According to the article in The Times, the complaints alleged that Kay was aggressive and had made the dancers uncomfortable by showing them her child's bedroom on a general tour of the house. In an article by the BBC, Kay is alleged to have made comments including: "identifying as non-binary is a cop out", that "allowing trans people to take hormone blockers is creating eunuchs" and that trans women "are a danger to actual women in toilets and only want access to female toilets to commit sexual assault." The complainants also claimed Kay had said that being non-binary is "insane." Kay denies having said this, but acknowledges that she did say, and does believe, that "there is no such sex as non-binary." In response to the complaints made to Rosie Kay Dance Company's board of trustees, the board wrote to the Arts Council and the Charity Commission, telling them that Kay was under investigation for transphobia. The board demanded that Kay be investigated by an external HR consultant, but Kay refused to submit to any investigation "which does not acknowledge my gender-critical beliefs are protected under law." She resigned from the company after seeking legal advice.

On 9 December, Kay said she was exploring whether to pursue "legal routes" to force the company to hand over her intellectual property, which "belongs contractually" to her, and would also be considering whether to pursue a claim for constructive dismissal and discrimination.

On 10 December, six dancers in her former company released an open letter accusing Kay of having created a hostile work environment, saying she had made those statements. The open letter further said that Kay had asked non-binary members of the company to confirm which genitalia they had. Kay denies these allegations, saying that the only talk about "eunuchs" was a reference to Germaine Greer's feminist text The Female Eunuch, and that she was not transphobic, saying that "the presence of males who may falsely say they are transwomen in female toilets can cause trauma to women who have suffered sexual assault, as a significant number of women have."

Kay described her perspective in an essay My body will never be erased, published by UnHerd on 17 December.

Kay said she experienced depression after losing her company, but was encouraged by the support of the author J. K. Rowling, who tweeted: "Rosie, you proved you were ready to lose everything in this fight and I couldn’t admire you more."

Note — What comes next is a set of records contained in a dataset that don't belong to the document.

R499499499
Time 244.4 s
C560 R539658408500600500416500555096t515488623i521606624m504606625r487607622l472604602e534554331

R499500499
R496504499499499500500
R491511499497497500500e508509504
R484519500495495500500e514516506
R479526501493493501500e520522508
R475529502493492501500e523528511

== Awards and accolades ==

- 1st Prize Choreography, International Solo Dance Festival Stuttgart
- Award from The Queen as ‘Young Achiever of Scotland’.
- Bonnie Bird New Choreography Award.
- First associate artist of DanceXchange
- First Leverhulme Artist in Residence to the School of Anthropology and Museum Ethnography, University of Oxford, 2013–2014, member of St Cross College.
- Research Associate, University of Oxford, with papers published in Medical Humanities and a book chapter published by Oxford University Press on ‘War and Choreography’.

== List of major works ==

- Asylum (2004)
- The Wild Party (2006)
- Ballet on the Buses (2007)
- Double Points: K (2008) in collaboration with Emio Greco | PC.
- Supernova (2008)
- 5 SOLDIERS – The Body Is The Frontline (2010–2017)
- The Great Train Dance (2011) on the Severn Valley Railway
- There is Hope (2012)
- Haining Dreaming (2013)
- Sluts of Possession (2013)
- MOTEL (2016) in collaboration with Huntley Muir
- MK ULTRA (2016–2018)
- Modern Warrior (2017–18)
- Choreography of Commonwealth Games handover (2018)
- Artemis Clown (2018–19)
- 10 Soldiers (2019)
- Absolute Solo II (2021)
- Romeo + Juliet (2021)

Feature Film credits include choreographer for Sunshine on Leith (2013) and Brummoves (2014). 5 SOLDIERS – the film, was exhibited at The Herbert Gallery Coventry, Stadtmuseum Dresden and is in the film collection of la Médiathèque du Centre National de la Danse, Paris.